Norman Fischer, poet, priest, teacher, and former abbot of the San Francisco Zen Center, provides the most jargon-free explanation I know of. Among his many activities, Norman teaches in the Metta Institute’s year-long End-of-life Care Practitioner Program (which I completed in 2006) and regularly holds Zen retreats (sesshin, zazenkai) in the Bay Area, Washington State, Mexico, and with the Mountain Rain Zen Community in Vancouver, BC.
“Meditation practice is a powerful way of getting deeply in touch with your life at its most essential level. As you become more in touch with your life at this level, you naturally become more attentive, awake, and attuned to your thoughts, emotions, and inner currents.

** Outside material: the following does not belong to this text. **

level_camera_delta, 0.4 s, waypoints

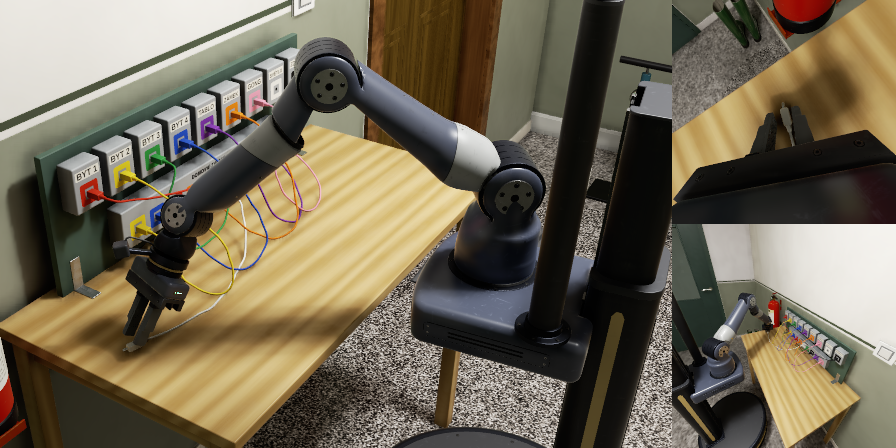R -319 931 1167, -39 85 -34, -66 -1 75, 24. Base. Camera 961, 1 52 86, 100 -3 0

“Meditation practice is a spiritual process that unfolds with your life. It requires no doctrine or belief system, and it can be adapted to many purposes and systems of thought. In its broadest sense, meditation practice is an approach to life that promotes self-awareness, self-kindness, and self-forgiveness and brings us the clarity to see what we need to do in our lives and the forbearance to stay the course.
“Meditation practice fosters the calmness and balance that enable us to be honest with our emotions and needs without being limited or trapped by them. Meditation practice makes it more possible for us to act out of our deepest, calmest, most accurate selves.”